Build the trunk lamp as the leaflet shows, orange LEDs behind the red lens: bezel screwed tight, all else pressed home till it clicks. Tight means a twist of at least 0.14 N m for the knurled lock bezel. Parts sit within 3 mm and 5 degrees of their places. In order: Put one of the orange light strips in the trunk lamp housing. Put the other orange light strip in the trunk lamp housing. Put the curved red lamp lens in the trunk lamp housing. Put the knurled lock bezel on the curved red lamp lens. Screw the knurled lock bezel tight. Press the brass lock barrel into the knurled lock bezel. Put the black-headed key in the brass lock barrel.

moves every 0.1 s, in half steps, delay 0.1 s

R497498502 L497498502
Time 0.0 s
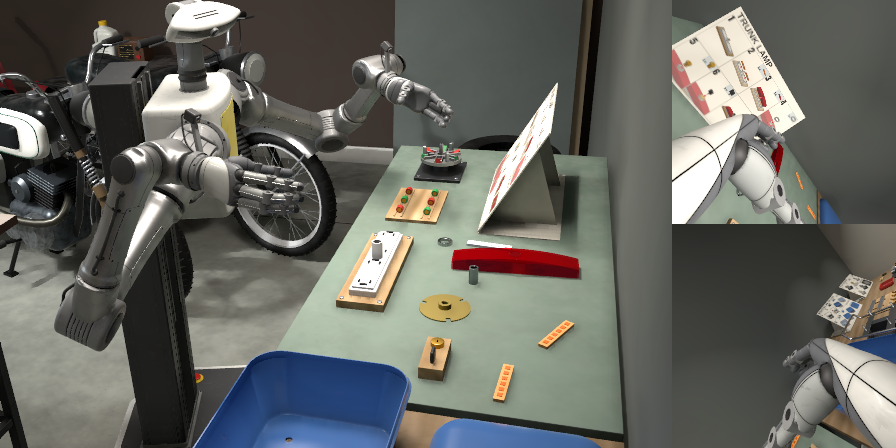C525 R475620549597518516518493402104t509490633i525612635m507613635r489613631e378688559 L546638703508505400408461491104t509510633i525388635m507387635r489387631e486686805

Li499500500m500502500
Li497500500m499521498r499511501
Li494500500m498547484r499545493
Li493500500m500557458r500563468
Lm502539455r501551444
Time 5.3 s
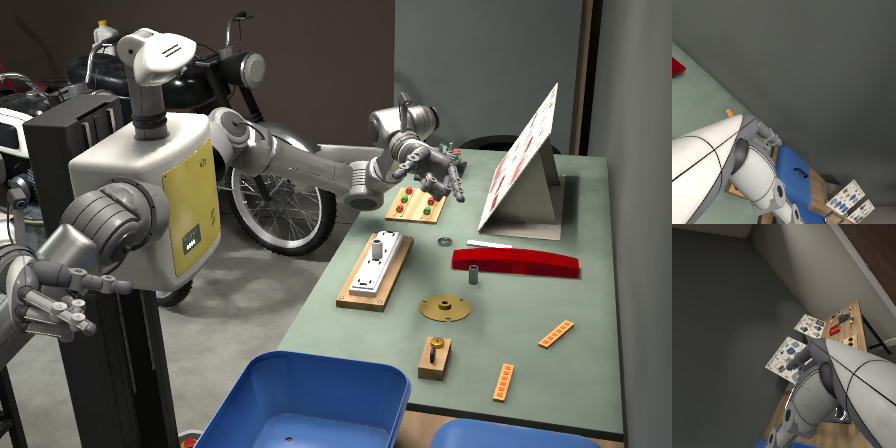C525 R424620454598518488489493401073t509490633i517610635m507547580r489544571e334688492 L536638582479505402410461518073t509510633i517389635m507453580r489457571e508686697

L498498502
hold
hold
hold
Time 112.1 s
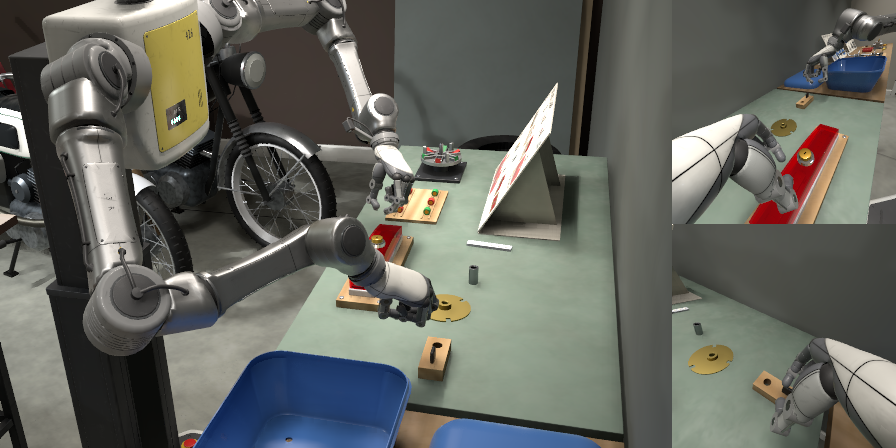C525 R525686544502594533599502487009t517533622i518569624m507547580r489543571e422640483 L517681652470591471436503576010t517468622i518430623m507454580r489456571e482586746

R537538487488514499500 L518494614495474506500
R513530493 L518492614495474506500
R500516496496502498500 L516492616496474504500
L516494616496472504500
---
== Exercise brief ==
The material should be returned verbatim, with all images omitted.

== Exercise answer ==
Build the trunk lamp as the leaflet shows, orange LEDs behind the red lens: bezel screwed tight, all else pressed home till it clicks. Tight means a twist of at least 0.14 N m for the knurled lock bezel. Parts sit within 3 mm and 5 degrees of their places. In order: Put one of the orange light strips in the trunk lamp housing. Put the other orange light strip in the trunk lamp housing. Put the curved red lamp lens in the trunk lamp housing. Put the knurled lock bezel on the curved red lamp lens. Screw the knurled lock bezel tight. Press the brass lock barrel into the knurled lock bezel. Put the black-headed key in the brass lock barrel.

moves every 0.1 s, in half steps, delay 0.1 s

R497498502 L497498502
Time 0.0 s
C525 R475620549597518516518493402104t509490633i525612635m507613635r489613631e378688559 L546638703508505400408461491104t509510633i525388635m507387635r489387631e486686805

Li499500500m500502500
Li497500500m499521498r499511501
Li494500500m498547484r499545493
Li493500500m500557458r500563468
Lm502539455r501551444
Time 5.3 s
C525 R424620454598518488489493401073t509490633i517610635m507547580r489544571e334688492 L536638582479505402410461518073t509510633i517389635m507453580r489457571e508686697

L498498502
hold
hold
hold
Time 112.1 s
C525 R525686544502594533599502487009t517533622i518569624m507547580r489543571e422640483 L517681652470591471436503576010t517468622i518430623m507454580r489456571e482586746

R537538487488514499500 L518494614495474506500
R513530493 L518492614495474506500
R500516496496502498500 L516492616496474504500
L516494616496472504500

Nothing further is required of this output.